Host: Help me understand that.
Maria: Yes. I will and you know I get that all the time because I don’t know if I have that in my bio but I actually first started going to Italy, well to meet my relatives, but also I was modeling. So, I was modeling in Italy and I always get to ask the question, “So, how do you get from modeling to food”? I mean models aren’t supposed to eat.
Maria: Right? Okay, so you know, people didn’t realize. First of all style, food and style in Italy is very equated to each other because you have a lot of…There’s a lot of things related to fashion and the food, but back to your question about carbs and, you know, being rich food. Okay, first of all, Italians don’t, they don’t, first of all the food that they eat is the real deal and it’s really of a good quality. Like they usually will go out everyday and get fresh stuff. So, the quality of the things that they eat are really up there. So, for instance, when you’re using olive oil, and I know this when I noticed people that come into my cooking classes or even some beginning chefs, they’ll think that they have to use, you know, like a bottle of olive oil to make a sauce and then 10 cloves of garlic and 3 or 4 onions and then a pound of parmigiano reggiano cheese. The Italians don’t do that. They use, because the ingredients are real so, you know, if you’re using a really good quality olive oil you’re getting a real flavour. So, maybe you’re just going to use a tablespoon of olive oil when you make a sauce. One or two cloves of garlic is really good for you so, you know, if you want to use 5 go ahead but Italians and this states back to Leonardo da Vinci who I studied profusely because his effect on the Mediterranean Diet is still showing. He did have a profound effect. He was actually a foodie. His theory was to balance flavors like he balanced the colors on the canvass.

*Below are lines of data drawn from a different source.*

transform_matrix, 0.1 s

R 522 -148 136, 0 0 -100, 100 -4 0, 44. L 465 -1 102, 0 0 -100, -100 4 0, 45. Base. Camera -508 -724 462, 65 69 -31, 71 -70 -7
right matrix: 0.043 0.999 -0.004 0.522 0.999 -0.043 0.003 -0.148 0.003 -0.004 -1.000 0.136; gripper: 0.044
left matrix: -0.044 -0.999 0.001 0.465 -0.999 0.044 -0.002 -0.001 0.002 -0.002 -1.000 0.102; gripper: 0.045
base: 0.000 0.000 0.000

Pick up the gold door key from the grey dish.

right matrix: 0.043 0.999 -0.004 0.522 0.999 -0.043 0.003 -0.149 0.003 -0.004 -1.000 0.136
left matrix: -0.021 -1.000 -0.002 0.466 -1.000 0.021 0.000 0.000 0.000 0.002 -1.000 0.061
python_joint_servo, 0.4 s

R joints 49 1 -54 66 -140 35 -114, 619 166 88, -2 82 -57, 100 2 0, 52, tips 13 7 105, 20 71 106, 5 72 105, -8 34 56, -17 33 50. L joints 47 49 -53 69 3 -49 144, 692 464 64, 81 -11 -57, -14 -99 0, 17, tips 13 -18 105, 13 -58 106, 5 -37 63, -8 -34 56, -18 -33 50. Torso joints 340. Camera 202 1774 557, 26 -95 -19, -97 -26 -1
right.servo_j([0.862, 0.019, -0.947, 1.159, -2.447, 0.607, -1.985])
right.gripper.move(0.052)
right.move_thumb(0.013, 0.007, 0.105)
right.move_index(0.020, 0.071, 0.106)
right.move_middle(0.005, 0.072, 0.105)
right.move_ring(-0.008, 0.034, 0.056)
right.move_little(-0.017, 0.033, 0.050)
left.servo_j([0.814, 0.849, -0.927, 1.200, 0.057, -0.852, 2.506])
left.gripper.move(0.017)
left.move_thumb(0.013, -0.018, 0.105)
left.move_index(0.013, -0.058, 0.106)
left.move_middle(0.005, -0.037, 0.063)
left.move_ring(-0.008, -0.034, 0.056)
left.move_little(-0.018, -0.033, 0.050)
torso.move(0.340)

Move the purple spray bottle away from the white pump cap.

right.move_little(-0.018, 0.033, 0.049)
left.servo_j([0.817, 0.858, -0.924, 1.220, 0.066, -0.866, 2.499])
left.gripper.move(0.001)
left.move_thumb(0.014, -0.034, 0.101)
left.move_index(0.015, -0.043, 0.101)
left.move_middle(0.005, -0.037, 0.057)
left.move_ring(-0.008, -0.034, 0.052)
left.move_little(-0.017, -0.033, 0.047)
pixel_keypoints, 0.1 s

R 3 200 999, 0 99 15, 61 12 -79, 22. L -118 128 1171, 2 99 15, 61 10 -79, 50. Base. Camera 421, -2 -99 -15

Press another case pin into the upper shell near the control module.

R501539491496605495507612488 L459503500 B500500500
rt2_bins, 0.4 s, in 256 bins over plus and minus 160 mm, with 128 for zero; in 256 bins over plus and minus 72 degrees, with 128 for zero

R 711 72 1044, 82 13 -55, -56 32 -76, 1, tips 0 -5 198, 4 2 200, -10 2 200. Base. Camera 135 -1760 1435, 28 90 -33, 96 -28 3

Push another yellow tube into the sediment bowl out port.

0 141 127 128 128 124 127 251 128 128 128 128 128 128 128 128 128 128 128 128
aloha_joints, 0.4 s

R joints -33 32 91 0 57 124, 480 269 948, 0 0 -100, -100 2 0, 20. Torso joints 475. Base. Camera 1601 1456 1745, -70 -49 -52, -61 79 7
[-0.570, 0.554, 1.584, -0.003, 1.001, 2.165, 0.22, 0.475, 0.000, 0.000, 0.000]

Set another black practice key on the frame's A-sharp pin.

Maria: So, everything is in balance. So, if you’re going to use, you know, olive oil or parmigiano reggiano, it’s just a little bit here, a little bit there and all the flavors come together and they work together. But again, if you, let’s say, go to the store and you’re getting this so-called parmesan cheese that’s mixed in with oil-filler, you’re not going to get the flavour of the real deal and you’re going to have to put a pound on it. And theoretically it’s actually more expensive than just, you know, spending a little more if you can, buying the real stuff and just using a little bit. So, even pasta like when Italians do these, you know, they’ll do these like 4 or 5 course meals, but it’s just a little taste of everything, not like you’re having bowls of pasta. They just have a little bit of everything and when they say spaghetti and meatballs, here, well you’re in the US and I think in Canada, too, right? You know, they think spaghetti and meatballs altogether. Spaghetti is one, pasta is your one course. The meatballs are another course so they may just have one, you know, and a little bit of pasta. So, it has a lot to do with the portion size, with the amount of ingredients that, you know, people use here, that people use, you know, in other parts of the world not in Italy. And also the exercise part, you’re absolutely right. You know, it’s so wonderful, I love being in Italy. I love anytime I’m in Italy because I’m walking everywhere. You’re walking, right?
Host: Yes, exactly.
Maria: You’re walking, you’re meeting people or you’re going to the coffee bar and in-between you’re going to get your little, you know, your little bit of pasta here, a little fresh stuff in the produce market. So, walking has a lot to do with it, too, or bicycling and that’s really, people do that a lot. And I think when you’re touring Italy like Rome and a lot of the towns, it’s really conducive also to walking.
Host: It is.
Maria: You know, that’s the best way to Rome. So, the walking has lot to do with it also. And you probably know loads of steps, tons of really high. You know in Rome just steps and steps and steps, they go on and on and on. So, you know, if you want to enjoy a great slice of pizza in Rome or go to the coffee bar and get a great pastry, you know, you have to do these steps and all that which is great because then you’re using a peter calorie. But it’s not all about moderation, so you know, moderation, exercising.
Host: So, when it comes to cooking and your cooking so I’m assuming the ingredients, fresh, rich makes it healthier. And good ingredients make it healthy. You know, I noticed that all my life. I'm in the pursuit of making a perfect pizza all the time, okay?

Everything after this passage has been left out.